Mario, primo paziente a morire col suicidio assistito in Italia
La sua battaglia è durata anni ed è stata costellata di ricorsi al Tribunale e denunce. Ora Mario – il nome di fantasia che era stato scelto per raccontare la sua storia e sostenere la sua battaglia – ha posto fine delle sue sofferenze, con il suicidio assistito che invocava da tempo. Il 44enne, originario delle Marche e tetraplegico da 12 anni in seguito a un incidente stradale, è il primo paziente italiano ad aver avuto accesso legalmente al trattamento, ma non senza un’ultima lotta: quella per pagarsi da solo la strumentazione e il farmaco necessari al suicidio assistito. Per farlo l’Associazione Luca Coscioni aveva organizzato una raccolta fondi, raggiungendo in poche ore 5mila euro.
Le ultime parole di Mario
«Non nego che mi dispiace congedarmi dalla vita, sarei falso e bugiardo se dicessi il contrario perché la vita è fantastica e ne abbiamo una sola. Ma purtroppo è andata così, ora finalmente sono libero di volare dove voglio», ha dichiarato Federico Carboni, vero nome di Mario. Si è spento alle 11.05 affidando ai presenti un ultimo pensiero: «Ho fatto tutto il possibile per riuscire a vivere il meglio possibile e cercare di recuperare il massimo dalla mia disabilità, ma ormai sono allo stremo sia mentale sia fisico. Non ho un minimo di autonomia della vita quotidiana, sono in balia degli eventi, dipendo dagli altri su tutto, sono come una barca alla deriva nell’oceano. Sono consapevole delle mie condizioni fisiche e delle prospettive future, quindi sono totalmente sereno e tranquillo di quanto farò”.

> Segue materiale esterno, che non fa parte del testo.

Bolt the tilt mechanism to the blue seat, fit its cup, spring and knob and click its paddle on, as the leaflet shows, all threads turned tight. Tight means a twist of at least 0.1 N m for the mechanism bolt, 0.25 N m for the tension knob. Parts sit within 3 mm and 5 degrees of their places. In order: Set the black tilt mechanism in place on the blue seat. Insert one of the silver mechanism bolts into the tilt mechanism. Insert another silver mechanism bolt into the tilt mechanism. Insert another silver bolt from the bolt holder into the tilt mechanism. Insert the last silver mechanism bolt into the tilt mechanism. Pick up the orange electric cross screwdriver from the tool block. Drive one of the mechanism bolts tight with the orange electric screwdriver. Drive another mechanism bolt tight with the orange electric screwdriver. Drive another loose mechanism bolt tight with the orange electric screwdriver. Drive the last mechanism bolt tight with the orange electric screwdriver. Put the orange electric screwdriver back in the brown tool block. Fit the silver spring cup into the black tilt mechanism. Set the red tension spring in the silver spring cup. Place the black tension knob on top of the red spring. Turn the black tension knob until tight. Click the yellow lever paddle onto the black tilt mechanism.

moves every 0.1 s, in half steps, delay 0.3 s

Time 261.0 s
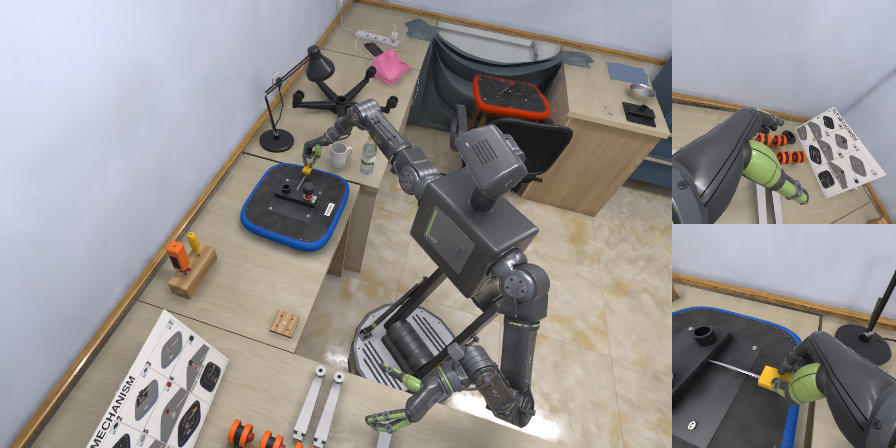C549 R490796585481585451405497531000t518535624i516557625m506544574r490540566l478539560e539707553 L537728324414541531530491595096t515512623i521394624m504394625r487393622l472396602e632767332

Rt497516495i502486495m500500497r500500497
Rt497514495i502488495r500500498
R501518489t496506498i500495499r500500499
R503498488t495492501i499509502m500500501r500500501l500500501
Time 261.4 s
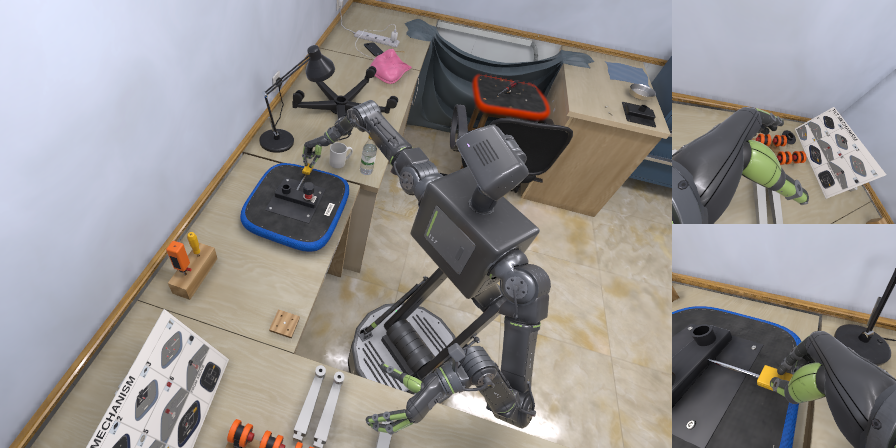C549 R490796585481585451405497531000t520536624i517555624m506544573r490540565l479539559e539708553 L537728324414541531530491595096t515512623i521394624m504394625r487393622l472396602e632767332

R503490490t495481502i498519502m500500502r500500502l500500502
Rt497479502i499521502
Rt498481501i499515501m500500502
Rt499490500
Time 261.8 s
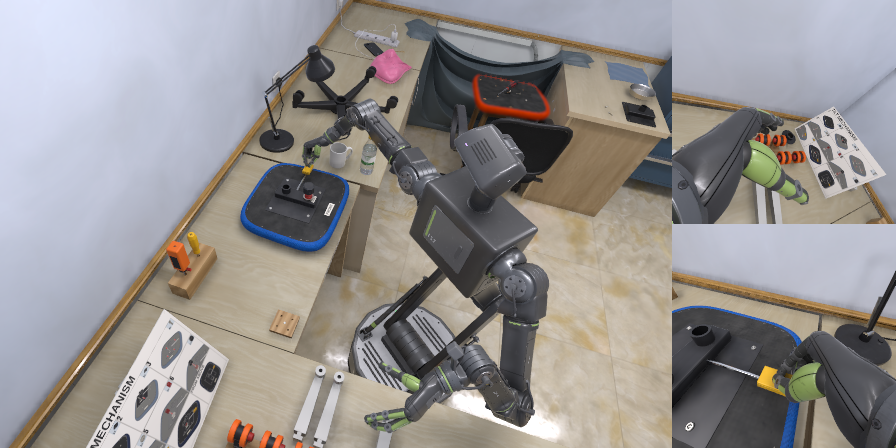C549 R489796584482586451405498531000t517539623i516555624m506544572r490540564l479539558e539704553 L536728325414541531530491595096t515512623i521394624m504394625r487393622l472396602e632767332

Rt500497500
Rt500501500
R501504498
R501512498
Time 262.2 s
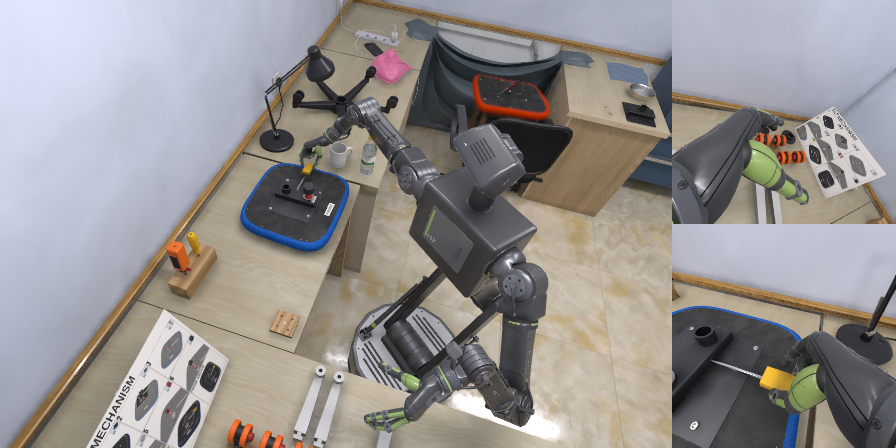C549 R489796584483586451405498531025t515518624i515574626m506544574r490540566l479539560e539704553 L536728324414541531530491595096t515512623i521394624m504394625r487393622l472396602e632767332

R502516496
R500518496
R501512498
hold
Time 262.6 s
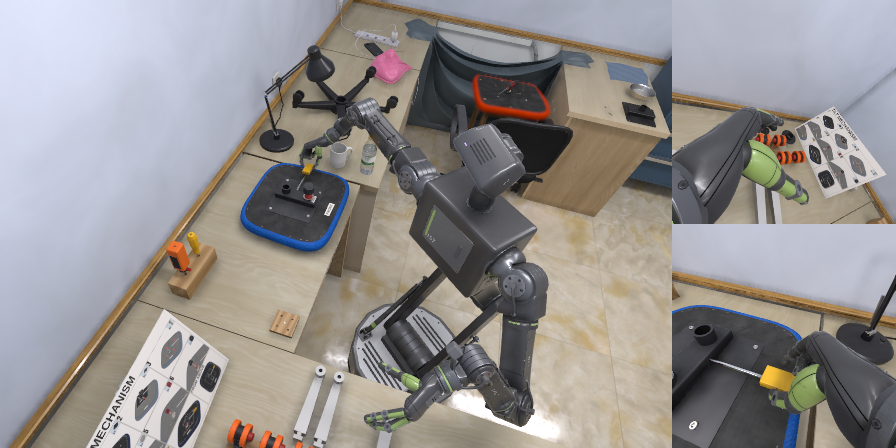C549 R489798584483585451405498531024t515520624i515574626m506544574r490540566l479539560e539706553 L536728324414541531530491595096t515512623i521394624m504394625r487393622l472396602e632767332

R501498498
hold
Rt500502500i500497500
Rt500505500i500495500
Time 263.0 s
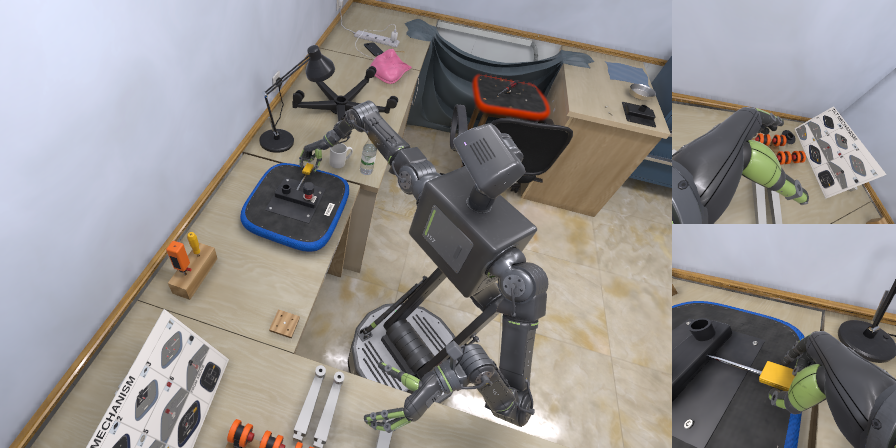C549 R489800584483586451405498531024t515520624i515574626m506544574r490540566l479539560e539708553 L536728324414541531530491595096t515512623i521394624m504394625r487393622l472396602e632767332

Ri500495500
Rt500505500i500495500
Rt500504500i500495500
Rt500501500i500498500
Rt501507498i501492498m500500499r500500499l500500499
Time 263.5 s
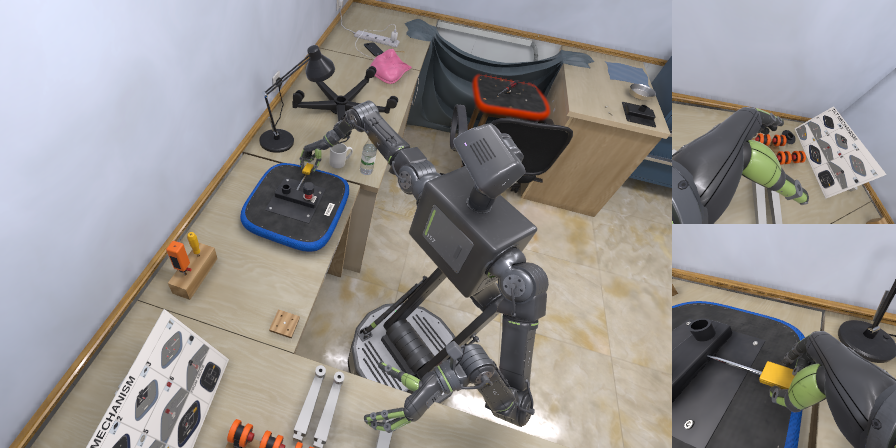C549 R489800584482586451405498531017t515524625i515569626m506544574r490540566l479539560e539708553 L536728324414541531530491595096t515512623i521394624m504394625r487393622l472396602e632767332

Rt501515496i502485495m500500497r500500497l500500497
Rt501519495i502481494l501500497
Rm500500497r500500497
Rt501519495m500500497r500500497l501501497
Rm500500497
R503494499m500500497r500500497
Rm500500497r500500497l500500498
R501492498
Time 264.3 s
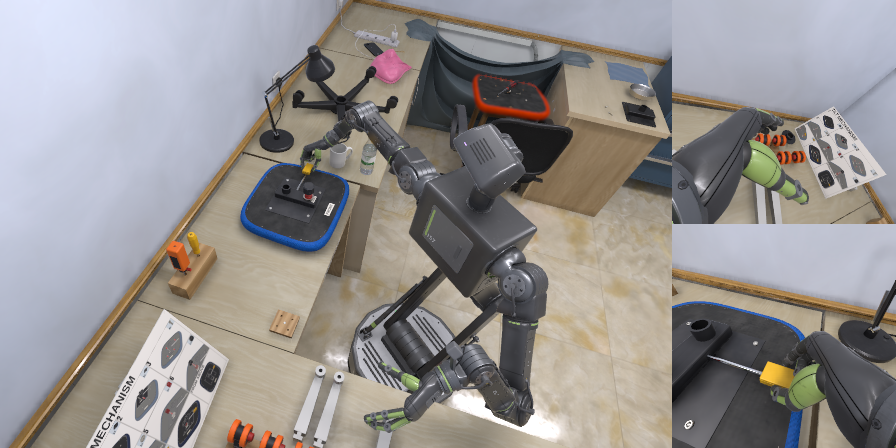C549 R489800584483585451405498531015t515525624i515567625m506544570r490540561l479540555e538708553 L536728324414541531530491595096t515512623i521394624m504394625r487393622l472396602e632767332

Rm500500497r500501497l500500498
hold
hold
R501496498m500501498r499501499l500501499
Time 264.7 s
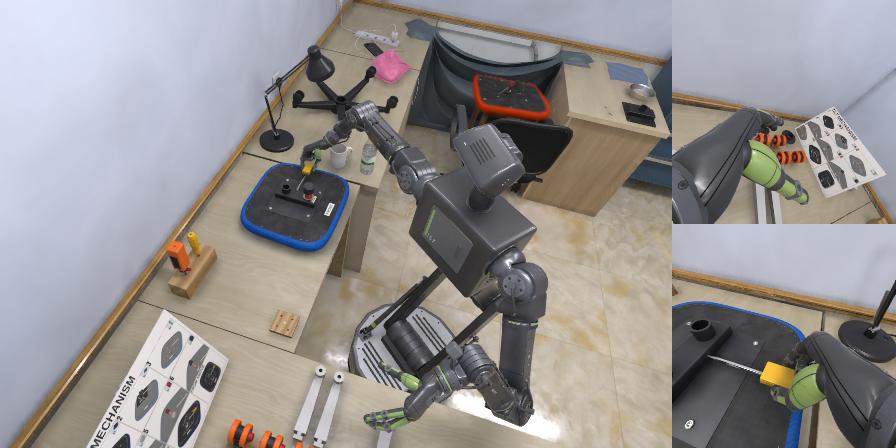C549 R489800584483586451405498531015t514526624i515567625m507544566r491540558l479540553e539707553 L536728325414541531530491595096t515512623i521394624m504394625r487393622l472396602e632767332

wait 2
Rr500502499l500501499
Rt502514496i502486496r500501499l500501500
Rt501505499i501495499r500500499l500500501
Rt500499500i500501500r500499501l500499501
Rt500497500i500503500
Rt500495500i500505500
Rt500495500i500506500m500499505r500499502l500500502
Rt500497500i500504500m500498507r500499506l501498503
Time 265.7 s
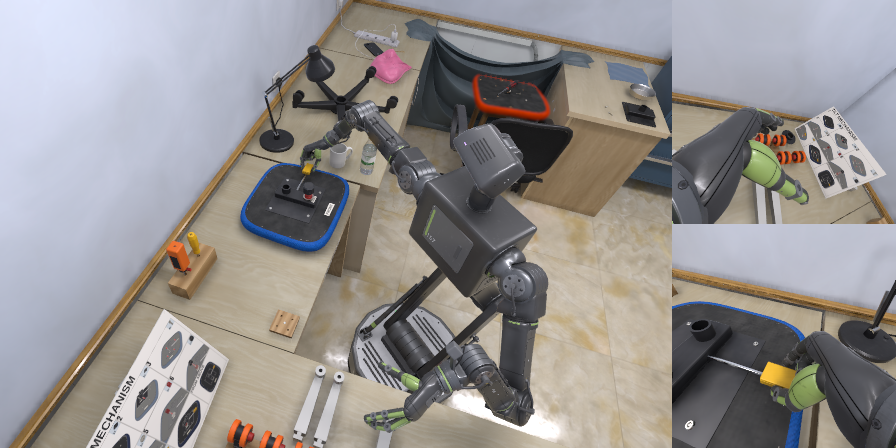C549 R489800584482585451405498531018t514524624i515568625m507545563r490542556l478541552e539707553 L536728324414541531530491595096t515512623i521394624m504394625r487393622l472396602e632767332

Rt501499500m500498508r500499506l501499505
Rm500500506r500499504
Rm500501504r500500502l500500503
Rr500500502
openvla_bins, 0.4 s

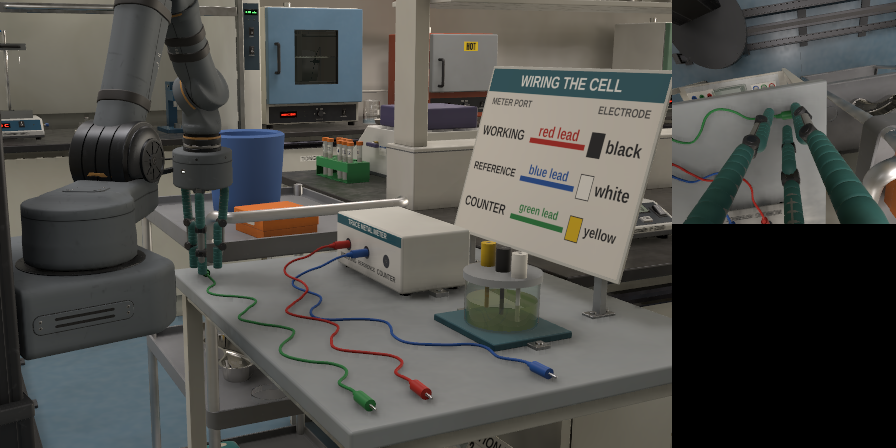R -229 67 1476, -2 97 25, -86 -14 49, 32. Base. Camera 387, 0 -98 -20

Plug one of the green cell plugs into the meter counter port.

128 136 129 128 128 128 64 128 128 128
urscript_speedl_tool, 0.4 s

Mario: “La lotta per essere liberi di scegliere”
Mario-Federico ha anche ringraziato l’Associazione Luca Coscioni, dicendo: «Ci siamo difesi attaccando e abbiamo attaccato difendendoci, abbiamo fatto giurisprudenza e un pezzetto di storia nel nostro Paese e sono orgoglioso e onorato di essere stato al vostro fianco». «Grazie a tutti – ha concluso – per avere coperto le spese del mio aggeggio, che poi lascerò a disposizione dell’Associazione Luca Coscioni per chi ne avrà bisogno dopo di me. Continuate a sostenere questa lotta per essere liberi di scegliere».
Ma a che punto è l’iter di legge?
A che punto è la legge
Dopo che la Cassazione a febbraio ha ritenuto non ammissibile il referendum sull’eutanasia legale, è arrivato a marzo il primo via libera al disegno di legge sul fine vita che è passato al Senato, dove però potrebbe essere meno facile ottenere un via libera su un testo che affronta una tema tanto delicato come il fine vita. In questo caso si parla di suicidio assistito e la proposta di legge nel primo articolo prevede «la facoltà della persona affetta da una patologia irreversibile e con prognosi infausta o da una condizione clinica irreversibile di richiedere assistenza medica, al fine di porre fine volontariamente e autonomamente alla propria vita». A votare contro è stato il centrodestra compatto, mentre il sostegno è arrivato all’unanimità da Pd, M5s, Leu e Italia viva (che però ha lasciato libertà di coscienza ai propri rappresentanti in Parlamento).
Cosa prevede il ddl: le novità
La proposta prevede che siano istituiti Comitati per la valutazione clinica, cioè team composti da medici specialisti in tutte le Asl, che dovranno esaminare le domande di suicidio assistito, redatte dai medici, su richiesta del paziente. I Comitati “dovranno essere multidisciplinari, autonomi e indipendenti, costituiti da medici specialisti ivi compresi palliattivisti, e da professionisti con competenze cliniche, psicologiche, giuridiche, sociali e bioetiche idonee a garantire il corretto ed efficace assolvimento dei compiti ad essi demandati, tra i quali l’adeguata valutazione dei requisiti e delle modalità per accedere alla morte volontaria medicalmente assistita”.
La sanatoria
Un emendamento al testo prevede una sorta di “sanatoria” sui casi precedenti, cioè che “non è punibile chiunque sia stato condannato, anche con sentenza passata in giudicato, per aver agevolato in qualsiasi modo la morte volontaria medicalmente assistita di una persona prima della entrata in vigore della presente legge, qualora al momento del fatto ricorressero i presupposti delle condizioni della presente legge e la volontà libera informata e consapevole della persona richiedente fosse stata inequivocabilmente accertata”.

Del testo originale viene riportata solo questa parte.